La atención desfiguraba su rostro. Al rostro de un amigo mío suele influirle también así la tristeza, y a este propósito recuerdo que coincidimos los dos una vez en un entierro, por eso puedo afirmarlo: su frente se había angostado, todo en él se había vuelto desproporcionado, ¡hasta los ojos se le habían juntado embrutecidamente, pero sin llegar a ponerse bizco, lo cual, por lo menos, habría dado un sentido a tamaña monstruosidad! Y esto, a pesar de que, puestos a medir la tristeza de aquel entierro, la mía habría resultado mayor, pero, claro, esas mediciones no son posibles. Y, bueno, tampoco sabía yo cómo estaba mi cara en aquel momento...

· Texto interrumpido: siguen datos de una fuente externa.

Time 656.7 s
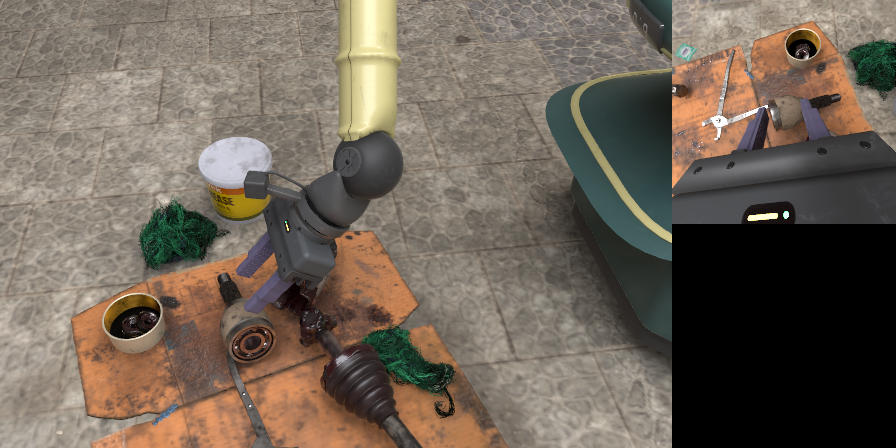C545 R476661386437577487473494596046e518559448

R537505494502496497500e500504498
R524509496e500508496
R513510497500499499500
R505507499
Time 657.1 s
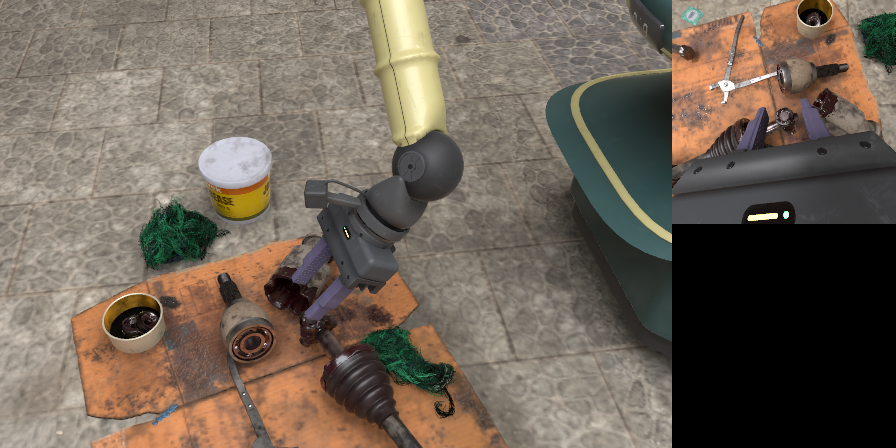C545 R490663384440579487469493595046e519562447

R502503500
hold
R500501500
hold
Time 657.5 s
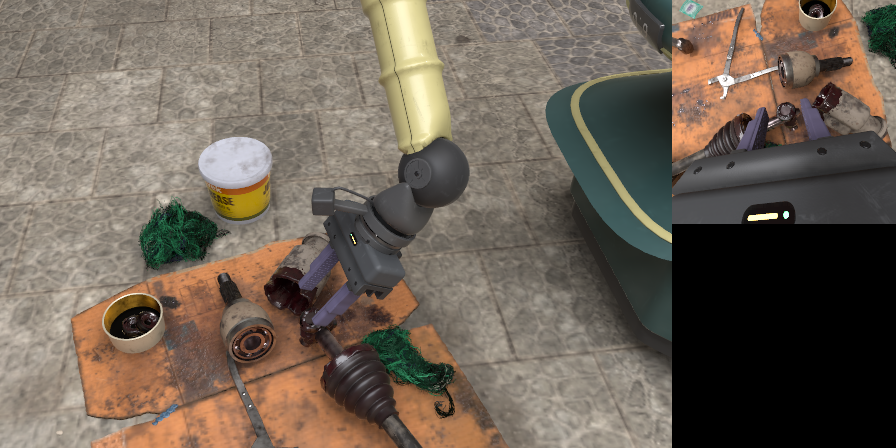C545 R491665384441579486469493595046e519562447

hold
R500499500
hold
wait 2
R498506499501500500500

-Mira, tú lo que tienes que hacer es ponerte cómoda, y andar por la casa desnuda, y meterte el dedo a tu gusto en tu sagrario. Y verás que, justo a la entrada, donde en cualesquiera otros lugares de devoción está el agua bendita, tienes un músculo circular, y al toser se te contrae, y la cuestión es ésa: entrenarlo para que se te contraiga a voluntad.
-¿Así de fácil? -me preguntó ella, incrédula, y yo le di suaves golpecitos en la mejilla.
-No, claro que no, fácil, lo que se dice fácil, no hay nada.
(Aunque la verdad es que aquí podría haber puesto punto final, pero seguí y le expliqué con detalle la función de los músculos constrictores, de las agujetas, en fin...)
¿Es que voy a estar siempre pensando en estas cosas?¡Sería terrible! Tener que estar siempre pensando en una cosa que nunca..., que siempre..., que mi trnquilidad...
La frené con un fuerte movimiento de cabeza:
-Tú estate tranquila -le dije-, todo irá como las propias rosas a partir de ahora, ya verás. La cima de tus placeres se multiplicará. Lo aprenderás, todos lo hemos aprendido, como cuando aprende a ladrar el cachorrillo.
Se levantó de mi sofá y fue en dirección al baño poseída de una sorda esperanza, pero de pronto se volvió, y me dijo, con una jovial tosecita:
-(Autocensura) El sentido de la imagen está en su aspecto.